The following blog is excerpted from a transcription of an interview with attorney Seth Okin in which he discusses public intoxication charges in Maryland.
Seth Okin: Public intoxication is very different no matter where you are. Every state is significantly different. In Maryland, public intoxication could be anything from having a drink to actually being drunk in public. You also have to be doing something that would endanger the safety of people or property or cause a public disturbance of some type. The penalty can be as low as a $100 fine or could include 90 days in jail. The penalties increase from there depending on what else is involved. Charges of public intoxication can also be combined with disorderly conduct, and often when law enforcement officials attempt to stop the disruptive behavior, the person does not listen and gets charged with failure to obey lawful order. There is often more that goes along with a public intoxication charge and it can exacerbate other charges. If you are indicted, the first thing I ask is whether you were intoxicated and, more importantly, whether it was in a public place. If it was not in a public place, then it is not within the code.

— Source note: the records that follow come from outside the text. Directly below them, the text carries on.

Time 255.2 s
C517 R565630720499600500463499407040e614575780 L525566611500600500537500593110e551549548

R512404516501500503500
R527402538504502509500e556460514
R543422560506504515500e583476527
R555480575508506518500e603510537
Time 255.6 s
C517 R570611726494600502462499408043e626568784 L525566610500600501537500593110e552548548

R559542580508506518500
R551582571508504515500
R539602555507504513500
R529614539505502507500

If it is in someone’s home, on someone’s property, or at a private country club or restaurant, then that is not considered public. In cases where you’re charged with public intoxication, the most important things are where you were actually drunk and whether you were actually in public. Then there is also the factor of whether you were creating some form of disturbance or endangering people or property. This is a law that you can break down very literally using the dictionary definition of “public” and “intoxication.” You can actually look for it yourself, which makes it a very amusing charge to explain to a client. It is very literal, so if the attorney prosecuting the case cannot prove those two things, they have no case.
Seth Okin: If you are charged with public intoxication, you need to contact an attorney who can break down the law itself. It is an exceptionally literal crime. In these situations, if the exact use of the law and the exact event do not match up, then you should not be convicted.

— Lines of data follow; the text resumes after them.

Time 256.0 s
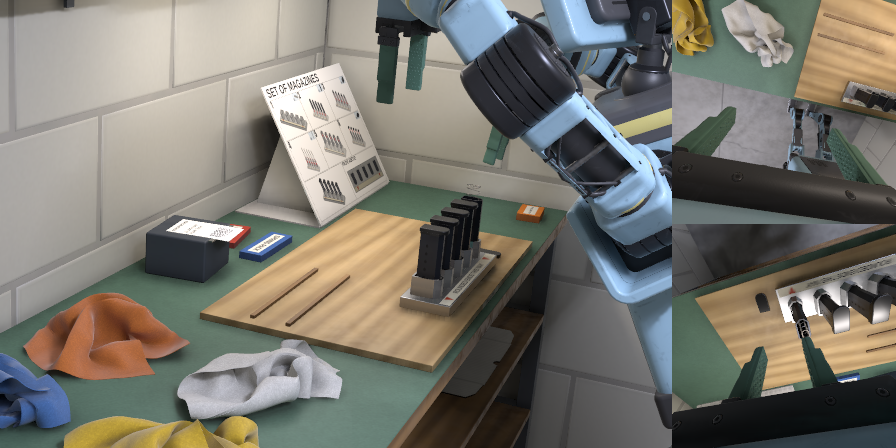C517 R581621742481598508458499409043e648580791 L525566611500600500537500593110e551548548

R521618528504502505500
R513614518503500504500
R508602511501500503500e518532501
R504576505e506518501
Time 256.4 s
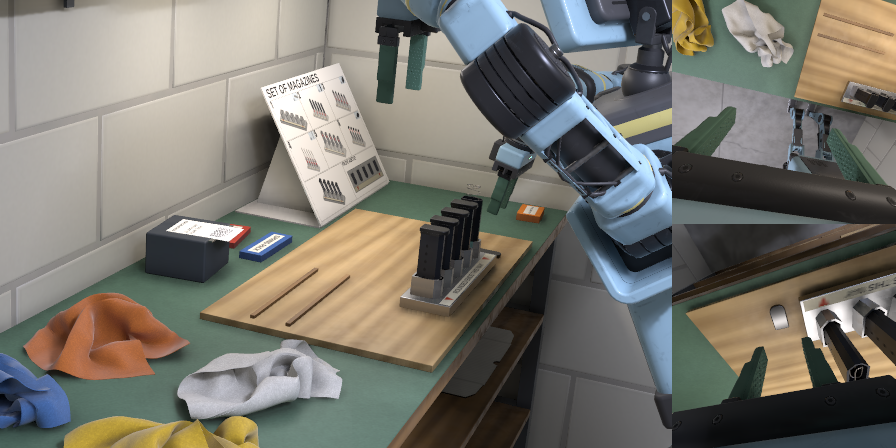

Seth Okin: Common mistakes would be admitting to the fact that you were drunk or admitting to the fact that you were in public when you were not in public. If you are in a private home, you have the right to essentially do whatever you want.
Seth Okin: If you are charged with public intoxication, you are usually either issued a citation by an officer or you are arrested and taken to the station. If you are being disorderly, they may also take you to the police station. They generally don’t give you a breathalyzer. If your breath smells like alcohol, that is how they will write the citation for being in a public place under the influence of alcohol.

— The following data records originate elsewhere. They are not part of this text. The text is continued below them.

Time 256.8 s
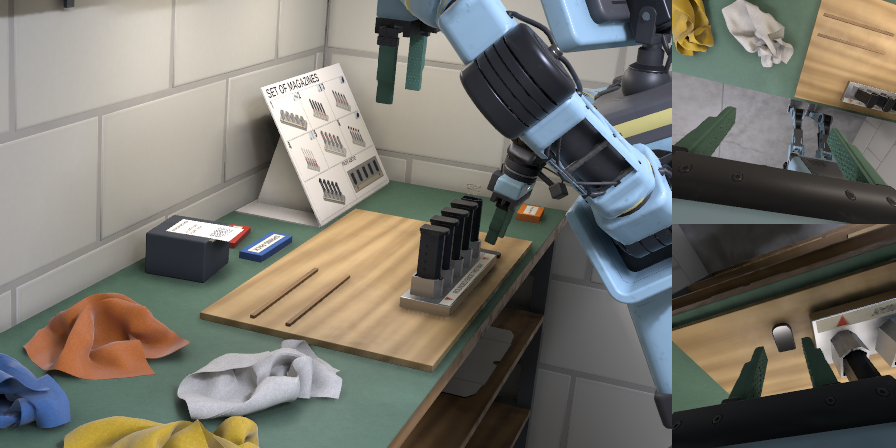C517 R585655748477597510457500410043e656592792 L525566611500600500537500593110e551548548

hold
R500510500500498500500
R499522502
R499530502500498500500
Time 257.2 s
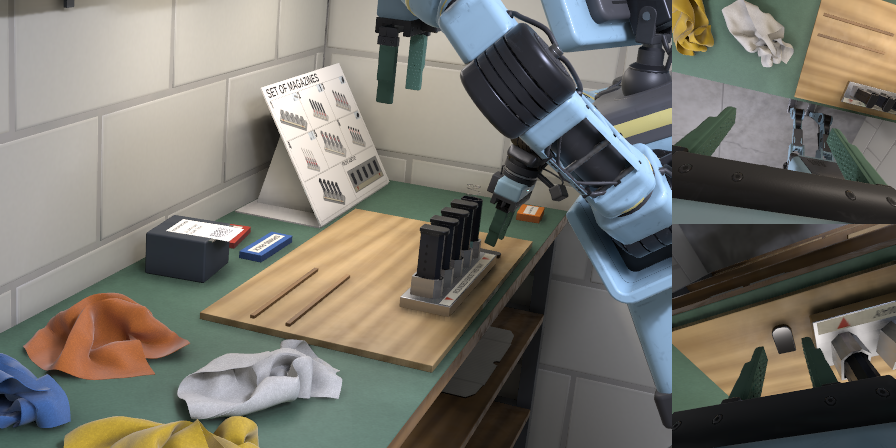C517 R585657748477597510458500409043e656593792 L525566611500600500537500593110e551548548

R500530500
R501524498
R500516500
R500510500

Seth Okin: If you are sleeping in a public forum, then you are not posing a threat, putting other people in danger, or being a safety hazard. However, if you are at a football field screaming at people as you walk through the stadium or the parking lot and you are asked to stop but you don’t, then at that point you could possibly be charged with public intoxication.
Seth Okin: You would ideally contact an attorney as soon as you have been charged with a crime. If you have an issue with alcohol, perhaps they could get you an alcohol assessment or get you some counseling. You could also do some community service before you go to court, which would look better in front of a judge.